Das Monologstück »Land ohne  Worte« beschreibt ein Land, in dem »jeder arzt dem maler überlegen ist«. Eine Malerin – oder ist sie Schauspielerin? Oder Schriftstellerin? – erzählt vom Leben in einer dystopisch anmutenden Umgebung sowie von den Erfahrungen und Selbstbefragungen, die der Ausnahmezustand mit sich bringt. Als künstlerisches Team loten Schauspielerin Annemarie Brüntjen und Regisseur Dominic Friedel gemeinsam die Gestaltungsmöglichkeit der Kunst angesichts des Unsagbaren aus – und stellen die Frage, was (Schauspiel-)Kunst in Zeiten der Krise darstellen oder gar bewirken kann. »ohne unsere sinnlichkeit können wir menschen so etwas wie wirklichkeit nicht erfassen«, formuliert Dea Loher.
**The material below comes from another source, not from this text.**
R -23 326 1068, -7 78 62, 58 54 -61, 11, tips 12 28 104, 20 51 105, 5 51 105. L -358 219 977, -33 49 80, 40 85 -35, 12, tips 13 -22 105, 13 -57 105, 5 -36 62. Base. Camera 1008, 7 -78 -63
Beim Schreiben ihres Textes war sie inspiriert vom Künstler Mark Rothko, der in seinem Spätwerk Schicht um Schicht gemalt und wiederum übermalt hat. Diesen künstlerischen Vorgang überträgt Schauspielerin Annemarie Brüntjen auf der Bühne kongenial in das Reich der Musik: So legt sich hier Stimme über Stimme, Geräusch über Geräusch, Klang über Klang. Wie vermittelt man das Nicht-Vermittelbare?

 

 

Möchten Sie diese Produktion mit einer Schulklasse oder Gruppe besuchen und wünschen sich ein Vermittlungsangebot, dann kontaktieren Sie gerne Ronja Gerlach (E-Mail: ronja.gerlach@mannheim.de / Tel.: 0621 1680 488).  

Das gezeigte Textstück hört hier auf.